Perhaps you’re thinking: well, S could just predict the fact that M will output pro-AI propaganda, without predicting its contents in detail. But how does S know that the pro-AI propaganda isn’t part of what makes M’s output a bestseller? Remember that, by assumption, S can’t predict what inputs it will be manipulated by (otherwise myopia doesn’t buy us any advantage). So it will need to analyse the propaganda well enough to understand its downstream effects. If that seems implausible, remember that most of M’s training will be in simulation, and so it may be possible for S to spin up another copy of the simulation to see how the actions play out. (Evaluating the same actions in a different simulation is really stretching the definition of “myopia”, but provides a useful intuition for why manipulation can happen either way).

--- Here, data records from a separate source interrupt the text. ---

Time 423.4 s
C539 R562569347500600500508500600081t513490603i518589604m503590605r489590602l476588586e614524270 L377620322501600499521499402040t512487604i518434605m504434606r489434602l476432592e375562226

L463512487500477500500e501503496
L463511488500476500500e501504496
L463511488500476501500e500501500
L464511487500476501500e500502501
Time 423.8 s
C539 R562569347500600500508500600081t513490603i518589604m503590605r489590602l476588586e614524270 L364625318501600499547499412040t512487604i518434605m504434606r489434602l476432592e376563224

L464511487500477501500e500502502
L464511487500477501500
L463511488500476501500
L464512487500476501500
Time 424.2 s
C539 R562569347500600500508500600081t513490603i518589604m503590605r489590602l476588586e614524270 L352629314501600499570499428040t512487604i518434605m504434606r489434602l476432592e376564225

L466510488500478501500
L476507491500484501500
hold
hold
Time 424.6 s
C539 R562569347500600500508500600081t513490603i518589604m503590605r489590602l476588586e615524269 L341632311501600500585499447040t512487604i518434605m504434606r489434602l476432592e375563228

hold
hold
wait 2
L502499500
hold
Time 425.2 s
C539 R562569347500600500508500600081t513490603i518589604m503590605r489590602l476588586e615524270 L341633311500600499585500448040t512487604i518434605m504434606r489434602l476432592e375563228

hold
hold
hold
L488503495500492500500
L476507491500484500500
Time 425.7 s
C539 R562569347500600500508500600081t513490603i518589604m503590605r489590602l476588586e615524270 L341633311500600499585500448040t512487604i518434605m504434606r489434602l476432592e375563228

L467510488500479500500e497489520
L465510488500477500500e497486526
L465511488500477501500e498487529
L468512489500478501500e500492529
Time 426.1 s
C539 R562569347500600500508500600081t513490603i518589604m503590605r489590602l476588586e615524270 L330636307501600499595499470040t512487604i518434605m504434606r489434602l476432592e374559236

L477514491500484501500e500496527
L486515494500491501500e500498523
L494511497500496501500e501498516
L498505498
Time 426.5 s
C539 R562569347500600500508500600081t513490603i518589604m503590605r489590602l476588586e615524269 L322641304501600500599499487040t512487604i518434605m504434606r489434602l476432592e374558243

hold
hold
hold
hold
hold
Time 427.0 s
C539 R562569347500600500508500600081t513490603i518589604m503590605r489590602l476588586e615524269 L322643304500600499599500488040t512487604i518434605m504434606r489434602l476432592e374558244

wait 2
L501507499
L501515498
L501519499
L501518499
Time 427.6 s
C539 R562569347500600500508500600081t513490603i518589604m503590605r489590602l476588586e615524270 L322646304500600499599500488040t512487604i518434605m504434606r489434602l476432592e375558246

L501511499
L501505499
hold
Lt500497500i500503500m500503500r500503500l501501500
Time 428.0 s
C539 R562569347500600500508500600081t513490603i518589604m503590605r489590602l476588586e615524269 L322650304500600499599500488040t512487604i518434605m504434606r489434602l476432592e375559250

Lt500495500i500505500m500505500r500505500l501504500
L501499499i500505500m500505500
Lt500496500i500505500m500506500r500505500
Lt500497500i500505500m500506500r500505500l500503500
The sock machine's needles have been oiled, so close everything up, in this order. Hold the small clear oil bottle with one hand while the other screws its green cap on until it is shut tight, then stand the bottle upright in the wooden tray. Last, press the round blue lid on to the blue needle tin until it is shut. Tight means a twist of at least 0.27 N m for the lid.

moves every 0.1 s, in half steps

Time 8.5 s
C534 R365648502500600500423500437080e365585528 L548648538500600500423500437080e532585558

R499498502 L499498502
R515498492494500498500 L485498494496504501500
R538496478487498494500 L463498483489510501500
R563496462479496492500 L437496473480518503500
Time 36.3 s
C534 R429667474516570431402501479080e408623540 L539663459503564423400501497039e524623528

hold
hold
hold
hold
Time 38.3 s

Even given that, it’s quite possible that S won’t be able to predict M’s outputs in enough detail to recreate the propaganda. But then S will never be able to reward M for plans which rely on outputs as detailed as what’s required to manipulate S. If S can’t predict the details of M’s outputs over many timesteps, then it can’t evaluate plans which rely on those details. Perhaps manipulative plans are more “brittle” than regular plans - that is, imprecision in S’s predictions will prevent S from being manipulated while still allowing S to accurately evaluate regular plans. But in general engineering is more brittle than persuasion. Suppose S wants M to build a rocket in simulation. S needs to be able to predict which specific types of nuts and bolts the rocket needs when M creates them (simulated) months in advance, because otherwise S can’t give positive feedback for creating those particular nuts and bolts. I’m not ruling out the possibility that S’s predictions are high-fidelity enough to supervise rocket construction, while also not high-fidelity enough to recreate manipulative outputs - but it seems pretty unlikely.
I’ll rephrase this larger point, since it’s the core of my high-level concern with myopia: arguments for myopic training lean on the intuition that it’s safer for evaluation to not directly depend on the actual long-term consequences of agents’ actions, without acknowledging that supervision powerful enough to train competitive myopic agents will effectively be doing that evaluation anyway. Insofar as the evaluation isn’t accurate enough to recreate the manipulative effects, then it’s also not accurate enough to train agents which are competitive at achieving outcomes in the world.
In short, I don’t think any arguments so far have succeeded in making the case that we should attempt to develop AGIs which are trained primarily via myopic reinforcement learning. Further, while myopic training is a well-defined technical concept, the types of thinking we want our agents to develop under such training are not very clear, and the links between the two remain speculative.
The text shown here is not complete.